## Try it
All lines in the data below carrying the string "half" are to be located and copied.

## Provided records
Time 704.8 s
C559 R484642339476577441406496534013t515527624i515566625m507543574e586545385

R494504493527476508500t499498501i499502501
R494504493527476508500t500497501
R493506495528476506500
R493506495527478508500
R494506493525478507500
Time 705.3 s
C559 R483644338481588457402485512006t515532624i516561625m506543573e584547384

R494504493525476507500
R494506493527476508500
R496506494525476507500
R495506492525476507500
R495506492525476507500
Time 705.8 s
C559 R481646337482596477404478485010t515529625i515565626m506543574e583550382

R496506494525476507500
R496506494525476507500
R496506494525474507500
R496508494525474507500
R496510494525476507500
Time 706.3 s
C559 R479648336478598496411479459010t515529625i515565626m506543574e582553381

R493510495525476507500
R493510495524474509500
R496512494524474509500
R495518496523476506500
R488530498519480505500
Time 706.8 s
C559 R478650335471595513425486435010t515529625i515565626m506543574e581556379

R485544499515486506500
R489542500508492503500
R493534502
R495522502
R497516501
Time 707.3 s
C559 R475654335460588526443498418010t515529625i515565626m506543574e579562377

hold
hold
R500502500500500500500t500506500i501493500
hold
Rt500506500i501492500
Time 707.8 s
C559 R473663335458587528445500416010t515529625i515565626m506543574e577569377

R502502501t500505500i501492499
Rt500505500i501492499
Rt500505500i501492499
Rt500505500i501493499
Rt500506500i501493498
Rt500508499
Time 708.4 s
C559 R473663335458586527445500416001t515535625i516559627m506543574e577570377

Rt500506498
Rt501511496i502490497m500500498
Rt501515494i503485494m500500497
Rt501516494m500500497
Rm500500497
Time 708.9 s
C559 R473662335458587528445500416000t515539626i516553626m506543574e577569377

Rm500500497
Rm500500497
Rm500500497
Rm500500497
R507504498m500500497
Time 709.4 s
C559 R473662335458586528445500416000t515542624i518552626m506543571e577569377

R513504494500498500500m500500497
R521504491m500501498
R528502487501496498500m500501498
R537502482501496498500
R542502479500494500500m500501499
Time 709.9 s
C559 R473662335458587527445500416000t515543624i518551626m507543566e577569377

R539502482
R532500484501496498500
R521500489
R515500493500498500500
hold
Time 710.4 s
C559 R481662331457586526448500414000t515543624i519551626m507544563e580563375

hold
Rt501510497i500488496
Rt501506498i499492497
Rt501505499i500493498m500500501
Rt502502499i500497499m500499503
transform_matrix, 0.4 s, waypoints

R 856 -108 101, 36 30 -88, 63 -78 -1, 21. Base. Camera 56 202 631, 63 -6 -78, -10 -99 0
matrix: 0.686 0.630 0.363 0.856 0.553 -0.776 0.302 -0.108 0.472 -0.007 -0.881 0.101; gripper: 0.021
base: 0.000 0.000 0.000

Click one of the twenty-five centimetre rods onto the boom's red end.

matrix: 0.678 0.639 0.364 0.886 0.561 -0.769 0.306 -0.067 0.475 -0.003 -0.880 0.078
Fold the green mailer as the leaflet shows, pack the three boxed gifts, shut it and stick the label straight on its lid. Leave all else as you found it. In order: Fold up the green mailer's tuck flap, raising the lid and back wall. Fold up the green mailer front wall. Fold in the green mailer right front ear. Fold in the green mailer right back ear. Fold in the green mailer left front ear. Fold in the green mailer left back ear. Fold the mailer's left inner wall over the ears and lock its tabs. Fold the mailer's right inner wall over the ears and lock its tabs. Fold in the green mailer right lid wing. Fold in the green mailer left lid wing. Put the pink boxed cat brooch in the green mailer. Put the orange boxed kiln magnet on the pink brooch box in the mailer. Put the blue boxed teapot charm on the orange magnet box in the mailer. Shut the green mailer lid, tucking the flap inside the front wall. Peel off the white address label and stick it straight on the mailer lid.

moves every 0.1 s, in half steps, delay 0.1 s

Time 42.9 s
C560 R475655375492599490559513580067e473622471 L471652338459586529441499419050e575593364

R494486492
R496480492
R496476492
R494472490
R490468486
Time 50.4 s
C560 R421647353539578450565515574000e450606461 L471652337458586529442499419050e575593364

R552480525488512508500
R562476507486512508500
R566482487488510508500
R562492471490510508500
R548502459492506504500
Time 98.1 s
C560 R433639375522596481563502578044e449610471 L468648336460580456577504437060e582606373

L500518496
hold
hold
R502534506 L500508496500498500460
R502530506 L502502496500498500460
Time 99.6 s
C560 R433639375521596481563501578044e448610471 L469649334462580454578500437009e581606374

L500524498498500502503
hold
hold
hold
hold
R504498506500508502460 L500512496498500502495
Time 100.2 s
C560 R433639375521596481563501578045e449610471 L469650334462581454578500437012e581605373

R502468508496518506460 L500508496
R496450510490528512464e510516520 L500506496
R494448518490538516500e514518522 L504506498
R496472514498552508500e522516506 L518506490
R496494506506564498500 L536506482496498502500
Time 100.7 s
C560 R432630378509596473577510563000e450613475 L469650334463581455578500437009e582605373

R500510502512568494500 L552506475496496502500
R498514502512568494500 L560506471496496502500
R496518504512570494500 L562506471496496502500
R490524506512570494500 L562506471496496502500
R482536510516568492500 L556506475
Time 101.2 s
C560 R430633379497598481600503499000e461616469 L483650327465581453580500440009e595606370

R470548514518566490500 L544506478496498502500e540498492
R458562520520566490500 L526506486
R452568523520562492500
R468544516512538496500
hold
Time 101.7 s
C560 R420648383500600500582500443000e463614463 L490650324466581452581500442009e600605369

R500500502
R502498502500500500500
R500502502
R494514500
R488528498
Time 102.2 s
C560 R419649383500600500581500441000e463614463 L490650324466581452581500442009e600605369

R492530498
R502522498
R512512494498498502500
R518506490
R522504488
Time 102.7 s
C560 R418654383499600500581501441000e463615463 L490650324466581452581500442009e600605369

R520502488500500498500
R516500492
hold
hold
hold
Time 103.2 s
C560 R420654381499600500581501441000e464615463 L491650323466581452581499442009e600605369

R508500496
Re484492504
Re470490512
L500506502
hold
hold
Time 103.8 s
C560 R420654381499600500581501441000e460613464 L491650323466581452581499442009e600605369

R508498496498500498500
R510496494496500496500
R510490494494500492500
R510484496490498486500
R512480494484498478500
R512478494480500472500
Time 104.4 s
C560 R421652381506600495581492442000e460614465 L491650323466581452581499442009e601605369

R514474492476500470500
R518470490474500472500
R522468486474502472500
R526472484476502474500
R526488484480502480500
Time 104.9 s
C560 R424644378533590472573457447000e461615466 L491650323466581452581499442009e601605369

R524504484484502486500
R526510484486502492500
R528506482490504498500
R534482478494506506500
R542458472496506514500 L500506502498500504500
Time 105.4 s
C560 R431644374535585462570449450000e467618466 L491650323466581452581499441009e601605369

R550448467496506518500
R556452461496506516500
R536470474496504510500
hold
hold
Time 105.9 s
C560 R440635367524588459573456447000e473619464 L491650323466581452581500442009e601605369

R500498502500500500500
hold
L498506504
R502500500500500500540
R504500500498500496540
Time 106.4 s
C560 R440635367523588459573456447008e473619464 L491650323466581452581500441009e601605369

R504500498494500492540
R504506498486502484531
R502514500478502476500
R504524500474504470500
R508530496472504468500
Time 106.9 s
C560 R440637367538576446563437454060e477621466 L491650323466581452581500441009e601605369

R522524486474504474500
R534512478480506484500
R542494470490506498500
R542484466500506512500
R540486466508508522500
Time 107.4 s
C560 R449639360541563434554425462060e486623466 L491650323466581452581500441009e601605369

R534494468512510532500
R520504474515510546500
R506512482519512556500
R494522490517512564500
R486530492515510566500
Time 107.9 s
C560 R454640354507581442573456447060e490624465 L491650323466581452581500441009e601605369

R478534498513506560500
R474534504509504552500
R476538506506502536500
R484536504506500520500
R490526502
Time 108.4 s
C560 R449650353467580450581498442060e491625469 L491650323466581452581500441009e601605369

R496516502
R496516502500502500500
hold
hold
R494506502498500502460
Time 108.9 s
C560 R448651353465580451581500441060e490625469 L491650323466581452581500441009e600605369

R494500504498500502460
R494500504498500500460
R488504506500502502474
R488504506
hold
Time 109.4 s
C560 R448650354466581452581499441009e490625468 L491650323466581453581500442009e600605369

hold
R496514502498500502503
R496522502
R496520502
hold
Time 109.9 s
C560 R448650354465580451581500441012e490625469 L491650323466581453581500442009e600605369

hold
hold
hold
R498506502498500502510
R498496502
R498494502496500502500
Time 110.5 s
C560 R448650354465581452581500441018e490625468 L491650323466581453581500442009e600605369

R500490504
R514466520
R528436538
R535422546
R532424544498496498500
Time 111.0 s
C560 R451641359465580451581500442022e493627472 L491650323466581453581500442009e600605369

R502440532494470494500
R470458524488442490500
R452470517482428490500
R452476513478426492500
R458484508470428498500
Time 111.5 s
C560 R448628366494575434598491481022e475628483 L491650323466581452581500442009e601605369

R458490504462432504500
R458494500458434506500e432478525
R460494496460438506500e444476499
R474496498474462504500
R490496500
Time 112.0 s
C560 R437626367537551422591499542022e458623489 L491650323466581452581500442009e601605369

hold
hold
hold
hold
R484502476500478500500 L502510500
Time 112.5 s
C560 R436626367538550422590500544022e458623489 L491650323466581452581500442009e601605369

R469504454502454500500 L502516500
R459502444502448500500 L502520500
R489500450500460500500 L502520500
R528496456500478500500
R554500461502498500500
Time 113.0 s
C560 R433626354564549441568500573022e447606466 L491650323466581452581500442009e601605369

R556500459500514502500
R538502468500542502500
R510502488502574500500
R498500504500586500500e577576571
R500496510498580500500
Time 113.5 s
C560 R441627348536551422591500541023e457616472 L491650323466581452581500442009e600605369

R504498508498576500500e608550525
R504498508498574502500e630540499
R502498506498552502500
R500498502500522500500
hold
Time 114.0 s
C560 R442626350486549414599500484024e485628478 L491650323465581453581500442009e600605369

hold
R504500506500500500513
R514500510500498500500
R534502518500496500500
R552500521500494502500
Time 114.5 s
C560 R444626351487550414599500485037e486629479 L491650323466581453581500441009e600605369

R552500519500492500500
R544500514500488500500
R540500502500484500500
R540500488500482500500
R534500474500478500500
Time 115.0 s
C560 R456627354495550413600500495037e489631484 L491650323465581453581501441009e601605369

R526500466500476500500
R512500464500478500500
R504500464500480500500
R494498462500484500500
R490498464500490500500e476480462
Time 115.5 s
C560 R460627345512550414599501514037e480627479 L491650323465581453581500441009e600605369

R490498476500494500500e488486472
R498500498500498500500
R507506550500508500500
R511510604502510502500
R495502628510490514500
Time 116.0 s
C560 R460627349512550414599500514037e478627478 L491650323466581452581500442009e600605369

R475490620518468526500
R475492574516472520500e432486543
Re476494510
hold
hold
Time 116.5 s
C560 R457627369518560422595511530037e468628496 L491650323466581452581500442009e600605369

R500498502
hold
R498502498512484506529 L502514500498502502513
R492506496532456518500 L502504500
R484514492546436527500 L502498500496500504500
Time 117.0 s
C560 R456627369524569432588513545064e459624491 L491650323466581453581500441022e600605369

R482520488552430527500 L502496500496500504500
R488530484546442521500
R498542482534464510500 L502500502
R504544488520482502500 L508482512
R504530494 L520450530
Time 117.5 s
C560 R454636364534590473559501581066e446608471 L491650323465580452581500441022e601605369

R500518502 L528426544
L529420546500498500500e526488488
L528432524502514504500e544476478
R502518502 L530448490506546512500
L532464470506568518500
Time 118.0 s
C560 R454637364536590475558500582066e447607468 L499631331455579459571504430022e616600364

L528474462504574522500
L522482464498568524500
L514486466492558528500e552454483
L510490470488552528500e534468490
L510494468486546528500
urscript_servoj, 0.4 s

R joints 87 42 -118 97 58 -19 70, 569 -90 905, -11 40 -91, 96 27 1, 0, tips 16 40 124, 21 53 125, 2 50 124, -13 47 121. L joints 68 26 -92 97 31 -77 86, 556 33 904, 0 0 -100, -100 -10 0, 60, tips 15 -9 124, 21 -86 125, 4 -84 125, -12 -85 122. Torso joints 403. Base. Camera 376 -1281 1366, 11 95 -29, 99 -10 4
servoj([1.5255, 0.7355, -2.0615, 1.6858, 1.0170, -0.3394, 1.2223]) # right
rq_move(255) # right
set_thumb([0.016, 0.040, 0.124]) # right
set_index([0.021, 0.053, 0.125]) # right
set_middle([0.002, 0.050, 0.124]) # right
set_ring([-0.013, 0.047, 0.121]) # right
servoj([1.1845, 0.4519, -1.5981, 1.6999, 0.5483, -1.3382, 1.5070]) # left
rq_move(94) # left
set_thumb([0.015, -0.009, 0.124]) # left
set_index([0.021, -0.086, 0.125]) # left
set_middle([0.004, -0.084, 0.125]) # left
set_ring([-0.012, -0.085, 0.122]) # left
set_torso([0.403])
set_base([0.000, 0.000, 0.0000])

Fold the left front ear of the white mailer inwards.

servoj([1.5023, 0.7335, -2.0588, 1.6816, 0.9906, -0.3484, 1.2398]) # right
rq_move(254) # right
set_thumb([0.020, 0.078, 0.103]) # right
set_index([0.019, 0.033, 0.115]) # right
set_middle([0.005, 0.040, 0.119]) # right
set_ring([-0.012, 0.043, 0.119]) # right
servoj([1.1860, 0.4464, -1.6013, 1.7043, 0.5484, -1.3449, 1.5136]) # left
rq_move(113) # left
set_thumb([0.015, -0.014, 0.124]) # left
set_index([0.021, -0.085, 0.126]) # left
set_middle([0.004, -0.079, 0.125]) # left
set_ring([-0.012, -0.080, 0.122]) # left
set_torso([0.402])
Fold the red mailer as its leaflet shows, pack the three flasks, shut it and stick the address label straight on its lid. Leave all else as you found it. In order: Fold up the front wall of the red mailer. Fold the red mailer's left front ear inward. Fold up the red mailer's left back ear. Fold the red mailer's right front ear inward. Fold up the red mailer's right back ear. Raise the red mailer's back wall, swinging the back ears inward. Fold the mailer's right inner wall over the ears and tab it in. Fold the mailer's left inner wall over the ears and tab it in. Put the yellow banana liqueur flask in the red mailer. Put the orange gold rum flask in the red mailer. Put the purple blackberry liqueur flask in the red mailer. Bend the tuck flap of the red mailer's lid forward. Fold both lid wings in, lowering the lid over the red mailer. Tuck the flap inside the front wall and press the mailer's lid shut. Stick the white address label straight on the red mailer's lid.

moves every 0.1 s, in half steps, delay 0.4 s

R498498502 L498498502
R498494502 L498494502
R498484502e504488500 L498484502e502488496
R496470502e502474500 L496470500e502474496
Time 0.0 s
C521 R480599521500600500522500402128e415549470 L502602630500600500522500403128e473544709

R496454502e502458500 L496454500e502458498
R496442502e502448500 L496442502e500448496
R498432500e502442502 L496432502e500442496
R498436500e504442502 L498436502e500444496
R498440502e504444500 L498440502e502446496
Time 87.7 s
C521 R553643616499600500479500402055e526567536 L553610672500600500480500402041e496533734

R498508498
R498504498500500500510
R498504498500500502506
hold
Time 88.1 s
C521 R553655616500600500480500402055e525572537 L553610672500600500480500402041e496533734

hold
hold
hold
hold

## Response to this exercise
moves every 0.1 s, in half steps, delay 0.1 s
moves every 0.1 s, in half steps, delay 0.4 s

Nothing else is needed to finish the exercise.